Он рассматривал ее исподлобья.
– Да, я слышал, будто ты уверовала. И я тобой горжусь. Тебе-то самой это все по душе?
– Да, конечно, – поспешила ответить Манч.
Он саркастически выгнул бровь – ну вылитый Кларк Гейбл! Неужели он уловил в ее тоне нотки неуверенности?
– Выглядишь отлично. Я как раз собирался сказать.
Она фыркнула.
– Уволь. Хочешь сделать мне приятное? Тогда исчезни из моей жизни. – Она лягнула шину пикапа. – И это забери с собой.
– Брось ты, Манч! У нас с тобой столько в прошлом!
– Вот тут ты прав: в прошлом. Давай забудем и то, что было и чего не было… Все к лучшему. Нам обоим ни к чему было таскать за собой ребенка.
Она посмотрела на него, словно ища подтверждения своим словам, но ничего на его лице не прочла.
– Но мы все-таки друзья? – спросил он.
– Мы никогда не были друзьями, Слизняк, просто вместе ловили кайф. – И она выразительно глянула на его спутника.
– Вот как ты заговорила! А мы все, значит, только дерьмо, прилипшее к твоим подметкам?
В его тоне звучала обида, будто она предала некую идею. Но никакой идеи не было, гневно напомнила она себе, была лишь горстка накачавшихся идиотов, пытающихся как-то оправдать свое существование.
– Да нет же, Слизняк, – возразила она. – Пойми, пожалуйста: у меня в жизни наконец появилось что-то хорошее. И я не хочу все испортить.
– Я не собираюсь ничего тебе портить.
– Мне нужно беречься, Джон. Я нездорова… это ведь болезнь.
– О чем ты? Какая еще болезнь?
– Алкоголизм и наркомания в стадии ремиссии. Мне нельзя общаться с теми, кто пьет и ширяется.
Как объяснить ему, если она и сама не все понимает! Она просто пользовалась защитными приемами, которым ее научили, – повторяла положения программы реабилитации. Наверное, было бы проще, если б он на нее разозлился.
– И ты действительно совсем забыла о прежних деньках? – спросил он.
– Я должна о них забыть.
– А как же Деб? – осведомился он. – И Буги? Я считал, он – твоя самая вкусная шоколадка.
– Я ничего о них не слышала почти год. Даже не знаю, где они.
– Они в Каньонвиле.
– А это где?
– В Орегоне. Красивые места, если не боишься дождей.
Это известие ее удивило.
– Так она все-таки своего добилась? – Когда-то они мечтали вместе перебраться в деревню, подальше от городских соблазнов, туда, где можно было бы заново начать жизнь, дать Буги нормальное детство. – У тебя есть ее телефон?

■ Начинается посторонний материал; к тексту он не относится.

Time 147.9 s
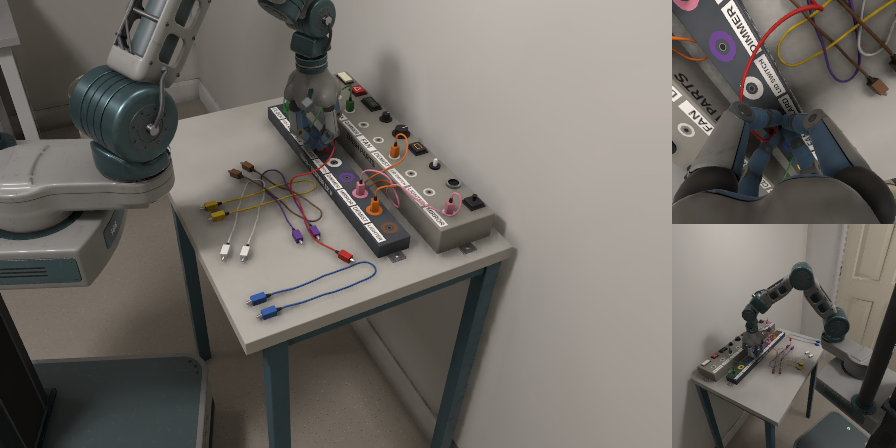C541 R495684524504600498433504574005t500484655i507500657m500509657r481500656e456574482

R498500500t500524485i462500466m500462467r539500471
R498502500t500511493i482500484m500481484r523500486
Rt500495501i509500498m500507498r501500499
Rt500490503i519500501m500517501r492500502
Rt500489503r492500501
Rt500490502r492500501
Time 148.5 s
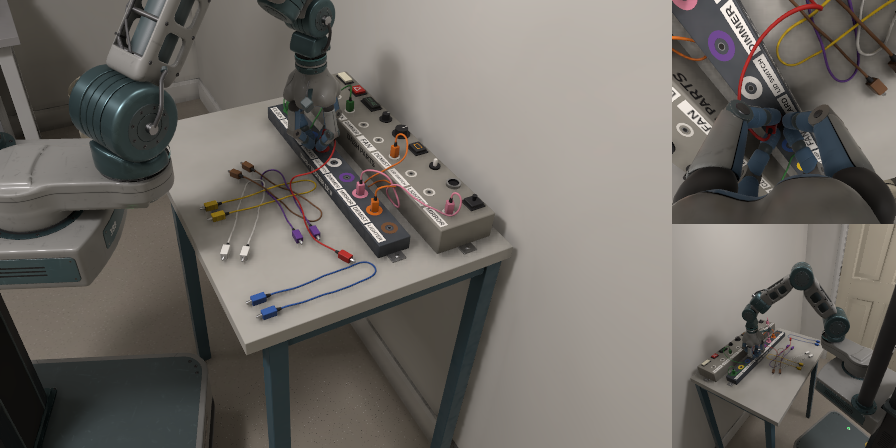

Слизняк извлек из кармана бумажник.
– Секундочку. Ручка найдется?
Она вручила ему свою ручку. Он подошел к столу и взял несколько визиток мастерской. Стоявший сзади Джек нахмурился.
Слизняк перевернул одну из карточек, написал слово «Гадюшник», а под ним – номер телефона с кодом штата Орегон.
– Дома у нее телефона нет, – сказал он, – но обычно ее можно поймать по этому.
– Что это – «Гадюшник»?
– Бар в Каньонвиле.
– У нее все в порядке?
– Нашла себе старика.
– Вот так новость! – усмехнулась Манч.
У Деб всегда был какой-нибудь «старик». С каждым у нее была любовь до гроба, и она безутешно рыдала, когда они исчезали. Манч завидовала ей – такой глубине страсти.
– Он – жопа, – добавил Слизняк.
На ее губах появилась грустная улыбка. «Старики» все поголовно оказывались жопами, особенно когда Деб с ними расставалась.
– У меня были с ним кое-какие дела, – пояснил Слизняк. – Он пытался меня кинуть.
– Угу.
Ей ни к чему знать подробности. Слизняк все равно правды не скажет. У него вечно все кругом виноваты, а сам он – прямо ангел безгрешный.
– Мне надо работать. Так что у тебя стряслось, Слизняк?
Он нервно оглянулся на своего спутника.
– Я же сказал, мелкие неприятности. Ничего серьезного. Все скоро рассосется.
– А я тебе зачем понадобилась? – спросила она.
– Мне просто захотелось с тобой увидеться, – уверил он, наблюдая за проезжающим транспортом, словно чего-то ждал. – Прошло столько времени. – Он поднял руку и дотронулся до ее щеки. – Слишком много.
Она отстранилась. Пора было заканчивать этот разговор.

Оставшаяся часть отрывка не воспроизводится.